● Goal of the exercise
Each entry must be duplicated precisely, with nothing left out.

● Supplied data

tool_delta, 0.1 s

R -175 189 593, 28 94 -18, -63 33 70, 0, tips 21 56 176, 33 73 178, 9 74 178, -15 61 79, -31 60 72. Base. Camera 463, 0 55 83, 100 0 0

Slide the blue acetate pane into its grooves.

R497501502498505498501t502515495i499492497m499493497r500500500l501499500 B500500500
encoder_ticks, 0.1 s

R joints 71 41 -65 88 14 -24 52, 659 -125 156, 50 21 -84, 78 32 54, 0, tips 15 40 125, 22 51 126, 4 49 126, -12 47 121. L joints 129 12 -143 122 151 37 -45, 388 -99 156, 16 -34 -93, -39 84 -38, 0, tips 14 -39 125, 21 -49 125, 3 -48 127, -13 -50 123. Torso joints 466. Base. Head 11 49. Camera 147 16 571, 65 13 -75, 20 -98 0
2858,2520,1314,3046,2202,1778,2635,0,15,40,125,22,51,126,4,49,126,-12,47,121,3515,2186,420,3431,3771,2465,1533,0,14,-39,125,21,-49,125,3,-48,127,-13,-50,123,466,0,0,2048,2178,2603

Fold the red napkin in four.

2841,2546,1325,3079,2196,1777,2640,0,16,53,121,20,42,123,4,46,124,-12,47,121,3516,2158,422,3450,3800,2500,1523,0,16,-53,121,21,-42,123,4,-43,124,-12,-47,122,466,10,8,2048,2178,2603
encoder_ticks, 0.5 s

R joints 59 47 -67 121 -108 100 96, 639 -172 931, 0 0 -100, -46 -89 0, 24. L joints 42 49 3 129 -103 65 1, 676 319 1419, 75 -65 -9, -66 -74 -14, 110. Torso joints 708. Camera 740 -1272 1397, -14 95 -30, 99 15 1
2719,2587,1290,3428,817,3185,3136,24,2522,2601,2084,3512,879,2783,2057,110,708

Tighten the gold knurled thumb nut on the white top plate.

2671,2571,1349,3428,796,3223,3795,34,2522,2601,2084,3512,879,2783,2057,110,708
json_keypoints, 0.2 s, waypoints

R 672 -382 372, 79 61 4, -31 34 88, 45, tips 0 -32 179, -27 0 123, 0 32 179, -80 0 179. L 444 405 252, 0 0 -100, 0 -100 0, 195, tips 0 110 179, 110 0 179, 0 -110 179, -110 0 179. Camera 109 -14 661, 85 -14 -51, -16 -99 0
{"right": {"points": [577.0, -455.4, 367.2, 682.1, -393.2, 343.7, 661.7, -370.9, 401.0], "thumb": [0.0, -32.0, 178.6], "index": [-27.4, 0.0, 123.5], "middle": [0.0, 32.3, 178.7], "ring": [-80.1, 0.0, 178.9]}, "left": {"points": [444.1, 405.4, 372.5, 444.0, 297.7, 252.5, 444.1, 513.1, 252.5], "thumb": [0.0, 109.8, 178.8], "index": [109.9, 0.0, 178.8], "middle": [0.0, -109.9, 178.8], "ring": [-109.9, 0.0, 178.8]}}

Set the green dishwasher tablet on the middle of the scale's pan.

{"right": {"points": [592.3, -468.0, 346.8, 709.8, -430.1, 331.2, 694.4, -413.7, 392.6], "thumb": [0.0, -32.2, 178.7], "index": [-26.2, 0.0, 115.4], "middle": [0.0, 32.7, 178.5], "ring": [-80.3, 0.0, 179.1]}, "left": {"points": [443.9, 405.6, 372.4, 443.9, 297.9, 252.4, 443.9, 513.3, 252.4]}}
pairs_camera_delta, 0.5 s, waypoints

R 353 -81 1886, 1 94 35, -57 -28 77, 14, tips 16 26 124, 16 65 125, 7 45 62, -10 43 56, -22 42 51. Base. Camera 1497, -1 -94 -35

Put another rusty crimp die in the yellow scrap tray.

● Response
tool_delta, 0.1 s

R -175 189 593, 28 94 -18, -63 33 70, 0, tips 21 56 176, 33 73 178, 9 74 178, -15 61 79, -31 60 72. Base. Camera 463, 0 55 83, 100 0 0

Slide the blue acetate pane into its grooves.

R497501502498505498501t502515495i499492497m499493497r500500500l501499500 B500500500
encoder_ticks, 0.1 s

R joints 71 41 -65 88 14 -24 52, 659 -125 156, 50 21 -84, 78 32 54, 0, tips 15 40 125, 22 51 126, 4 49 126, -12 47 121. L joints 129 12 -143 122 151 37 -45, 388 -99 156, 16 -34 -93, -39 84 -38, 0, tips 14 -39 125, 21 -49 125, 3 -48 127, -13 -50 123. Torso joints 466. Base. Head 11 49. Camera 147 16 571, 65 13 -75, 20 -98 0
2858,2520,1314,3046,2202,1778,2635,0,15,40,125,22,51,126,4,49,126,-12,47,121,3515,2186,420,3431,3771,2465,1533,0,14,-39,125,21,-49,125,3,-48,127,-13,-50,123,466,0,0,2048,2178,2603

Fold the red napkin in four.

2841,2546,1325,3079,2196,1777,2640,0,16,53,121,20,42,123,4,46,124,-12,47,121,3516,2158,422,3450,3800,2500,1523,0,16,-53,121,21,-42,123,4,-43,124,-12,-47,122,466,10,8,2048,2178,2603
encoder_ticks, 0.5 s

R joints 59 47 -67 121 -108 100 96, 639 -172 931, 0 0 -100, -46 -89 0, 24. L joints 42 49 3 129 -103 65 1, 676 319 1419, 75 -65 -9, -66 -74 -14, 110. Torso joints 708. Camera 740 -1272 1397, -14 95 -30, 99 15 1
2719,2587,1290,3428,817,3185,3136,24,2522,2601,2084,3512,879,2783,2057,110,708

Tighten the gold knurled thumb nut on the white top plate.

2671,2571,1349,3428,796,3223,3795,34,2522,2601,2084,3512,879,2783,2057,110,708
json_keypoints, 0.2 s, waypoints

R 672 -382 372, 79 61 4, -31 34 88, 45, tips 0 -32 179, -27 0 123, 0 32 179, -80 0 179. L 444 405 252, 0 0 -100, 0 -100 0, 195, tips 0 110 179, 110 0 179, 0 -110 179, -110 0 179. Camera 109 -14 661, 85 -14 -51, -16 -99 0
{"right": {"points": [577.0, -455.4, 367.2, 682.1, -393.2, 343.7, 661.7, -370.9, 401.0], "thumb": [0.0, -32.0, 178.6], "index": [-27.4, 0.0, 123.5], "middle": [0.0, 32.3, 178.7], "ring": [-80.1, 0.0, 178.9]}, "left": {"points": [444.1, 405.4, 372.5, 444.0, 297.7, 252.5, 444.1, 513.1, 252.5], "thumb": [0.0, 109.8, 178.8], "index": [109.9, 0.0, 178.8], "middle": [0.0, -109.9, 178.8], "ring": [-109.9, 0.0, 178.8]}}

Set the green dishwasher tablet on the middle of the scale's pan.

{"right": {"points": [592.3, -468.0, 346.8, 709.8, -430.1, 331.2, 694.4, -413.7, 392.6], "thumb": [0.0, -32.2, 178.7], "index": [-26.2, 0.0, 115.4], "middle": [0.0, 32.7, 178.5], "ring": [-80.3, 0.0, 179.1]}, "left": {"points": [443.9, 405.6, 372.4, 443.9, 297.9, 252.4, 443.9, 513.3, 252.4]}}
pairs_camera_delta, 0.5 s, waypoints

R 353 -81 1886, 1 94 35, -57 -28 77, 14, tips 16 26 124, 16 65 125, 7 45 62, -10 43 56, -22 42 51. Base. Camera 1497, -1 -94 -35

Put another rusty crimp die in the yellow scrap tray.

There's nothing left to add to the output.